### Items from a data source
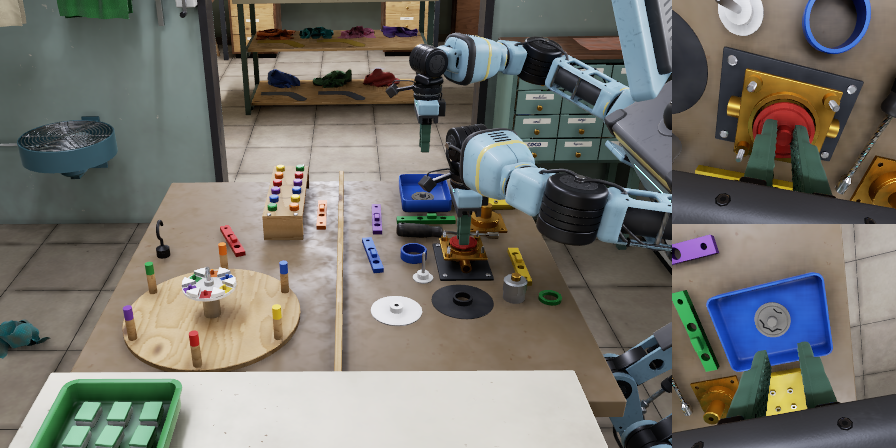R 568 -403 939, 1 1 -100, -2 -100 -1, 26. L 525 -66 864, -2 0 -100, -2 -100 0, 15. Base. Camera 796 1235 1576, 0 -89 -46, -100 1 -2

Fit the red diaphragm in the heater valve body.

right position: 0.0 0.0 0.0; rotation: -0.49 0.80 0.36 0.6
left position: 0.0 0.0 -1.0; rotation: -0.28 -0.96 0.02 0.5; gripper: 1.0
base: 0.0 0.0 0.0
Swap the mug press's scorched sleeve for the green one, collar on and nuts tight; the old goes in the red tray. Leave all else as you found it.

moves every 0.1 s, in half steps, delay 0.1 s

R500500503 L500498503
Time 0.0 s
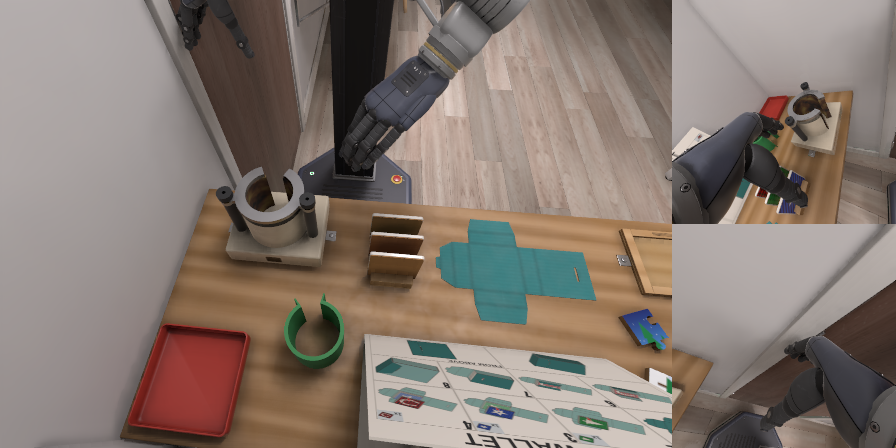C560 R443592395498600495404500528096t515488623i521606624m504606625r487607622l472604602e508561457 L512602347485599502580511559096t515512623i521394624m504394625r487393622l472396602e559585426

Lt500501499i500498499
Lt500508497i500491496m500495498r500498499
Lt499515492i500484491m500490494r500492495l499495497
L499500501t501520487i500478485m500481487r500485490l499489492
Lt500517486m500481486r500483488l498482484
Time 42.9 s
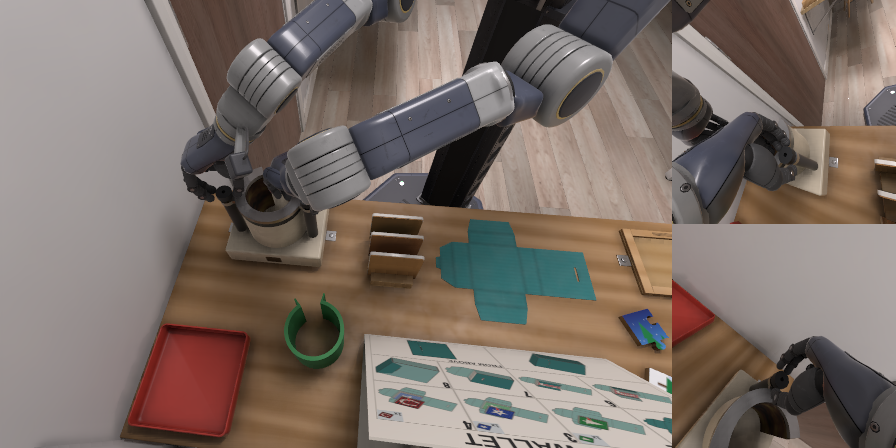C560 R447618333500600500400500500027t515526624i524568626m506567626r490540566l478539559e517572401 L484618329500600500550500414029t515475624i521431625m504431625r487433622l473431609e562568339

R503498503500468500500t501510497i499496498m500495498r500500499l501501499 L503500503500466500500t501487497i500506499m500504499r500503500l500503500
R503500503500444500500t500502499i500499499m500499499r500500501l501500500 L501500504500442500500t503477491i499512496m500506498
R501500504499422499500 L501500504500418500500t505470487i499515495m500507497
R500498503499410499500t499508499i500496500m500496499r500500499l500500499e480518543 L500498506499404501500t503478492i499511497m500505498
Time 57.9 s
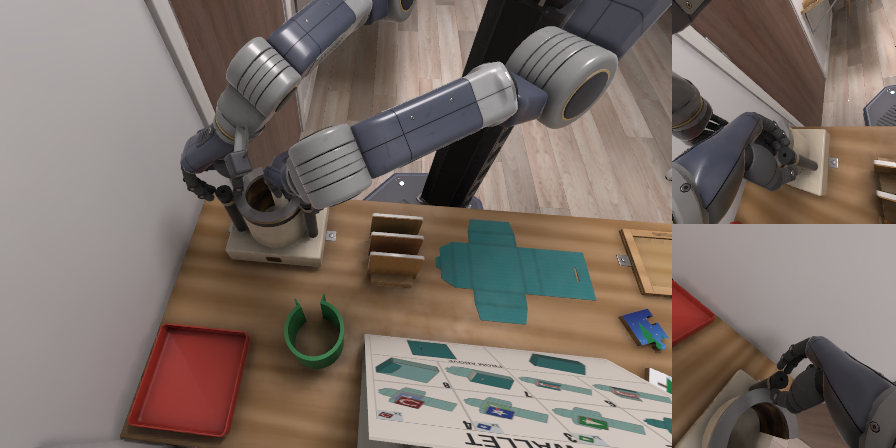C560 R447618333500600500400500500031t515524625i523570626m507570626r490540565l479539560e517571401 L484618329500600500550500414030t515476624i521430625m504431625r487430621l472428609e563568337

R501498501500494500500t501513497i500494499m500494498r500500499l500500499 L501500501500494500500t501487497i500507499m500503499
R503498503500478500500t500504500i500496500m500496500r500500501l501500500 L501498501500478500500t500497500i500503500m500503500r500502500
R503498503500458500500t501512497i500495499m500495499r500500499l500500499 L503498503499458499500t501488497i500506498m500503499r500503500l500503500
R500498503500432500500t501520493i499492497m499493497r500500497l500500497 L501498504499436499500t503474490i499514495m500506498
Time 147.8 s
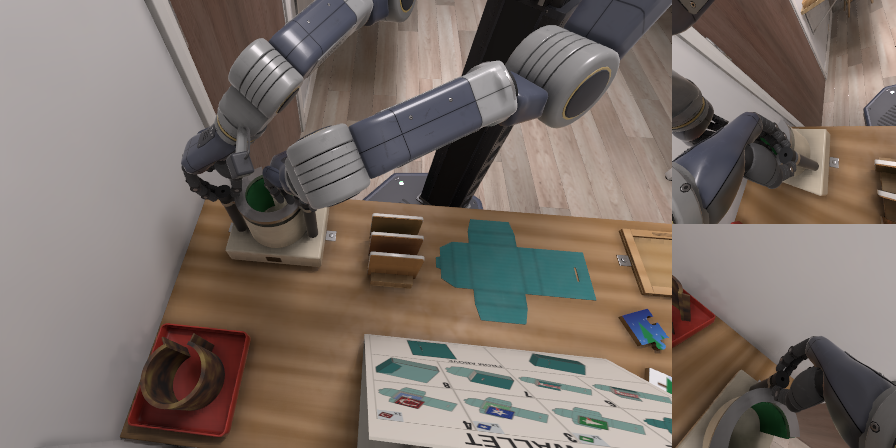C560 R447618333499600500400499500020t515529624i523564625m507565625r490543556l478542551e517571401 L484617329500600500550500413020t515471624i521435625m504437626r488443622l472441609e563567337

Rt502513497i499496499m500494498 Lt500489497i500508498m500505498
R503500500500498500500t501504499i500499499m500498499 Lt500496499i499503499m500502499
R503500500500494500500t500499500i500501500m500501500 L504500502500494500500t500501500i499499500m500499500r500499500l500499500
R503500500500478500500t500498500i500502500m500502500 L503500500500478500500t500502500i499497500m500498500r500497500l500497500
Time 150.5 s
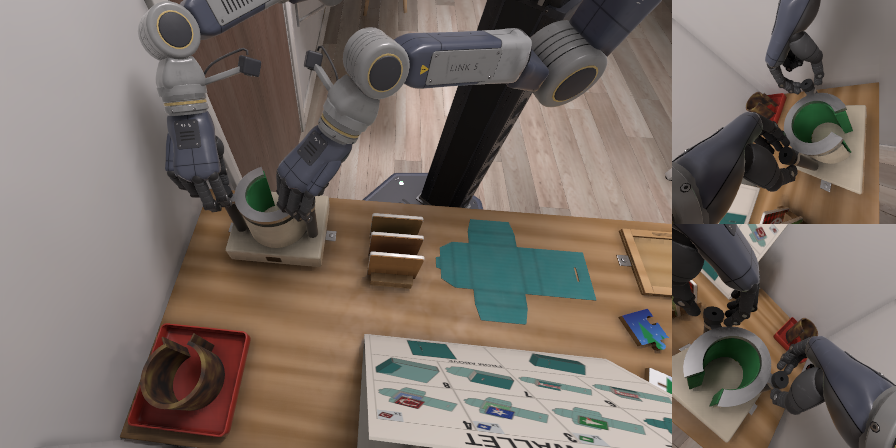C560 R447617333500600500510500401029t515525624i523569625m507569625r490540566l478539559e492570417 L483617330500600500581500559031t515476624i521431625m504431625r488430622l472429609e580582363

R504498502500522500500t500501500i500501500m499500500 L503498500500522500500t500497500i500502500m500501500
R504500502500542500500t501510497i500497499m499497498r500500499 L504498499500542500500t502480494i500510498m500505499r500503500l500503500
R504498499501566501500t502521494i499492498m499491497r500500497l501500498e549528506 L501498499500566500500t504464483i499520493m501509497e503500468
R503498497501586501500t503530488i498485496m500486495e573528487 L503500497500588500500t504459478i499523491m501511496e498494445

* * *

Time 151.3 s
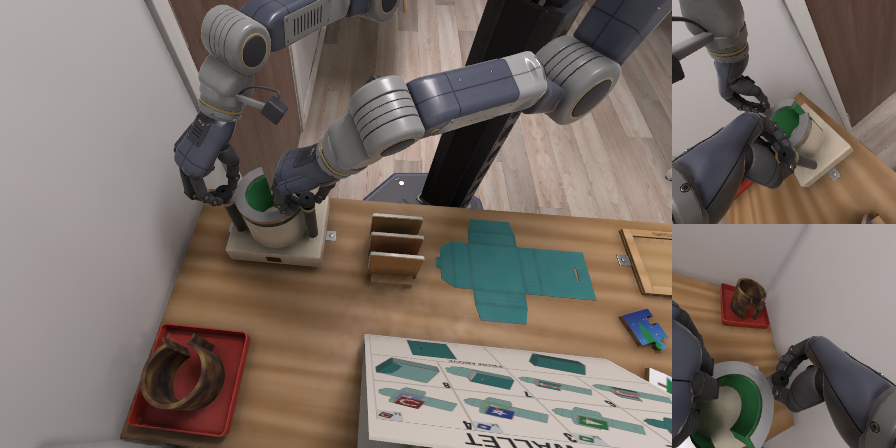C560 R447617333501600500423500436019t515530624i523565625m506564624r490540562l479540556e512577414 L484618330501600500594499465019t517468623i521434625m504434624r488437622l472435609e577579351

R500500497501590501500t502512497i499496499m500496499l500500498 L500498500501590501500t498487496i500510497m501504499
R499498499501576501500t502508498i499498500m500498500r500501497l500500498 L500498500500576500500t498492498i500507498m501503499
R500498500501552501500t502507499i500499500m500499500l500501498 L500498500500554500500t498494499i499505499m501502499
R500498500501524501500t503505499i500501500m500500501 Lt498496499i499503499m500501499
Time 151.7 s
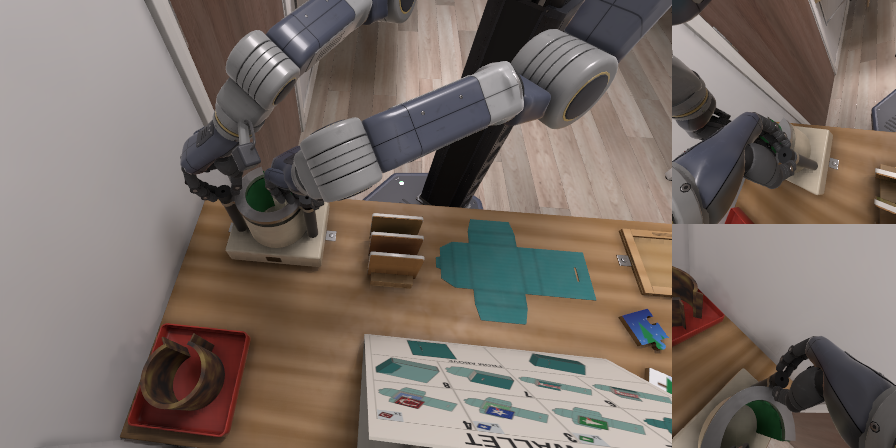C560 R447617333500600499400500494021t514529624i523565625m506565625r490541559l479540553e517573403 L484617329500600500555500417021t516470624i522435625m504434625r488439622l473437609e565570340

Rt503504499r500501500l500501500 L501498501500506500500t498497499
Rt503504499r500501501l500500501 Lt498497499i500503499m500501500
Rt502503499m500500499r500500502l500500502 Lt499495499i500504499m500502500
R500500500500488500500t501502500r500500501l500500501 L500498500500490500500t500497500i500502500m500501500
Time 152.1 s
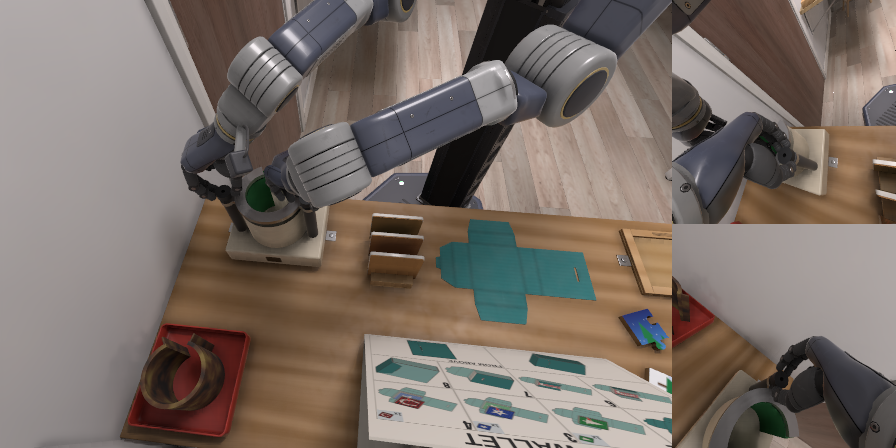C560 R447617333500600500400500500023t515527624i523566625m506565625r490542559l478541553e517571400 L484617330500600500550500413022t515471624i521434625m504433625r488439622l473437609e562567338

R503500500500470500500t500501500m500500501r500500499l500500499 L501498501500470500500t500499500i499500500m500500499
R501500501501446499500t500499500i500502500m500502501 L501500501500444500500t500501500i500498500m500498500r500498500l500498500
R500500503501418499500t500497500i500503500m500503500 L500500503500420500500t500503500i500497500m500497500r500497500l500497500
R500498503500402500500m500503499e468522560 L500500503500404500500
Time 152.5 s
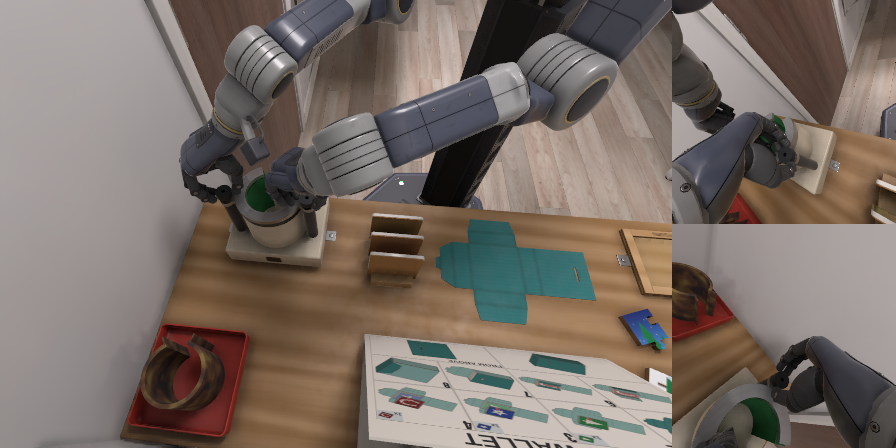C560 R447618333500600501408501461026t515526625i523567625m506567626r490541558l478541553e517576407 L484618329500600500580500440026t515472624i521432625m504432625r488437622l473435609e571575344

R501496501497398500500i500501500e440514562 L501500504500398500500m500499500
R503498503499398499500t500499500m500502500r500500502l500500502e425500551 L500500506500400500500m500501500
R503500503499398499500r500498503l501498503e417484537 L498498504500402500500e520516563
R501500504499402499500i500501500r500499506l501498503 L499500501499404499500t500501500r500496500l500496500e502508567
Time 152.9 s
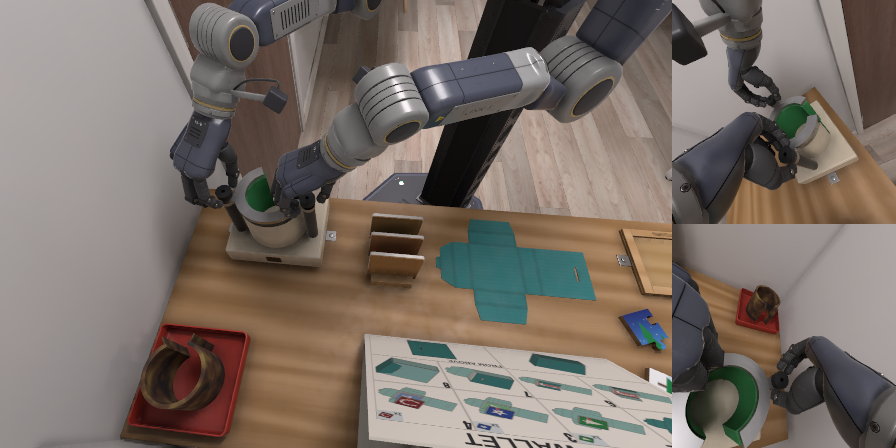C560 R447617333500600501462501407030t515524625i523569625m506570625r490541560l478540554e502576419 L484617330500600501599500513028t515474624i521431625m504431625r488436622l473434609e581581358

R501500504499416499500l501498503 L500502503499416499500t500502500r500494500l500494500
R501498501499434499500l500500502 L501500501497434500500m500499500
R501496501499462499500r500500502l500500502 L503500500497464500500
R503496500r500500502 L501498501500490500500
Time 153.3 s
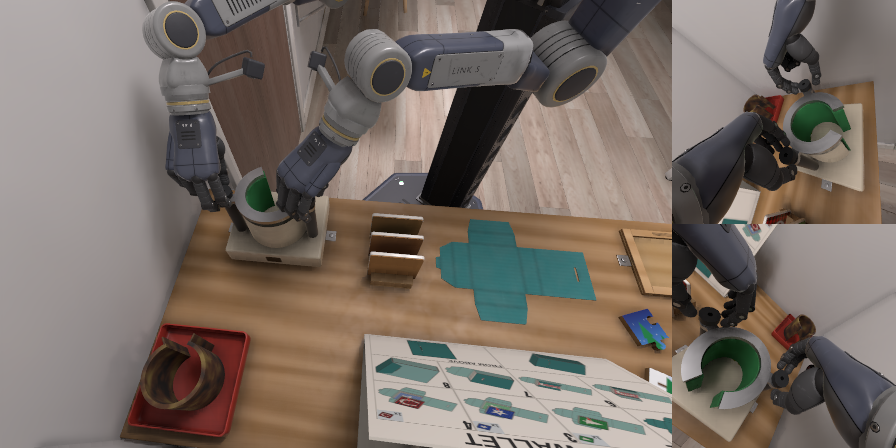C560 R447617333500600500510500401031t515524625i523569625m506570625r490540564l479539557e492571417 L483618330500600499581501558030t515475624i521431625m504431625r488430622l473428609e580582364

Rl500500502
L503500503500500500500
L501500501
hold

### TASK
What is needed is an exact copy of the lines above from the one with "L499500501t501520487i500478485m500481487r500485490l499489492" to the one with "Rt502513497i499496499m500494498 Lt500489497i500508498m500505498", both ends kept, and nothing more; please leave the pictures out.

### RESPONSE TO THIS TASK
L499500501t501520487i500478485m500481487r500485490l499489492
Lt500517486m500481486r500483488l498482484
Time 42.9 s
C560 R447618333500600500400500500027t515526624i524568626m506567626r490540566l478539559e517572401 L484618329500600500550500414029t515475624i521431625m504431625r487433622l473431609e562568339

R503498503500468500500t501510497i499496498m500495498r500500499l501501499 L503500503500466500500t501487497i500506499m500504499r500503500l500503500
R503500503500444500500t500502499i500499499m500499499r500500501l501500500 L501500504500442500500t503477491i499512496m500506498
R501500504499422499500 L501500504500418500500t505470487i499515495m500507497
R500498503499410499500t499508499i500496500m500496499r500500499l500500499e480518543 L500498506499404501500t503478492i499511497m500505498
Time 57.9 s
C560 R447618333500600500400500500031t515524625i523570626m507570626r490540565l479539560e517571401 L484618329500600500550500414030t515476624i521430625m504431625r487430621l472428609e563568337

R501498501500494500500t501513497i500494499m500494498r500500499l500500499 L501500501500494500500t501487497i500507499m500503499
R503498503500478500500t500504500i500496500m500496500r500500501l501500500 L501498501500478500500t500497500i500503500m500503500r500502500
R503498503500458500500t501512497i500495499m500495499r500500499l500500499 L503498503499458499500t501488497i500506498m500503499r500503500l500503500
R500498503500432500500t501520493i499492497m499493497r500500497l500500497 L501498504499436499500t503474490i499514495m500506498
Time 147.8 s
C560 R447618333499600500400499500020t515529624i523564625m507565625r490543556l478542551e517571401 L484617329500600500550500413020t515471624i521435625m504437626r488443622l472441609e563567337

Rt502513497i499496499m500494498 Lt500489497i500508498m500505498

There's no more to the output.